Thursday, February 18, 2010

NBC: World's best girls give it their all in the women's downhill

As Julia Mancuso whipped around the gates during the women’s downhill at the Vancouver Olympics, the NBC announcers noted the icy and difficult conditions. “She likes a course that is rough and bumpy,” said analyst Christin Cooper. “She says that it eliminates some of the advantage of the larger girls that have more mass that can kind of go like freight trains down a smooth course.”
Later, Cooper said during Elisabeth Goergl’s bronze-medal run, “These girls have got to really nail it aggressively all the way down the course.”
In fact, Cooper repeatedly referred to the women’s skiers as girls, something that also appeared on NBC’s liveblog of the event, which noted that “it's scary to see these girls go down at such speeds.”
Calling the women’s skiers girls trivializes and delegitimizes women’s sports participation in two ways.
First, each instance in which the skiers were labeled as “girls” came at a time when the related description violated gender norms in some way.

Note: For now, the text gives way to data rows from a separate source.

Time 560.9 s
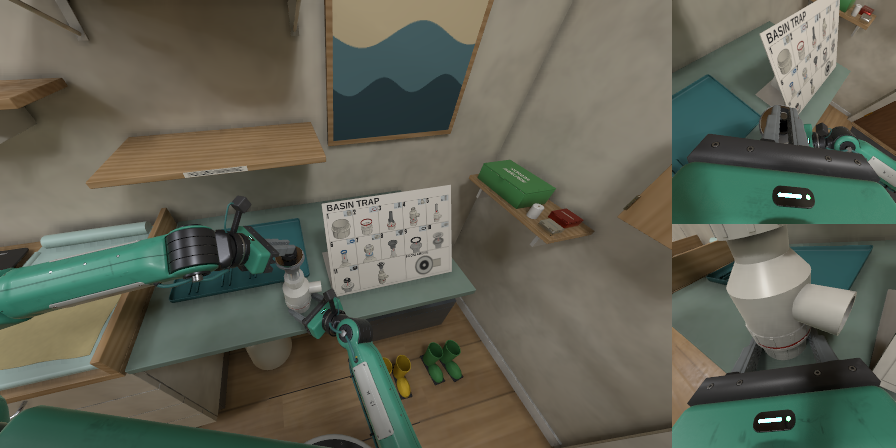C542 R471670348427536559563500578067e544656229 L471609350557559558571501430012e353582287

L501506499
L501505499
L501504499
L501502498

For example, femininity is at odds with the notion of a “big” female moving like a “freight train.” In the same way, aggression is culturally marked as masculine, and attacking a mountain at break-neck speed is hardly a traditional feminine quality. Calling the skiers girls in a context where they are being described in terms that often reference masculinity neutralizes that apparent oxymoron – and ultimately preserves a more traditional representation of gender.
Second, “girls” playing sports don’t violate gender norms in the way that “women” playing sports do. When you are a “girl,” it’s okay to engage in trivial and fun pursuits like sports; women, on the other hand, are expected to perform traditional forms of femininity, which is at odds with the masculine notions of competition and sports.
This logic also adds another level of explanation to Deford's question about the lack of attention given to the UConn women's basketball team. The undefeated Huskies do not enjoy the fan adoration Lindsay Vonn receives, which Marie Hardin notes is largely because Vonn participates in a sport that doesn't challenge gender norms in the way that contact sports like basketball do (see below).
Still, the Huskies have a much stronger following than any WNBA team -- after all, they're still college "girls," which makes their violation of gender norms in a contact sport less egregious than the professional women.
--Erin Whiteside


Helen said...

While I object to the use of "girls" I'm often taken by the fact that it is women who use the term to describe themselves...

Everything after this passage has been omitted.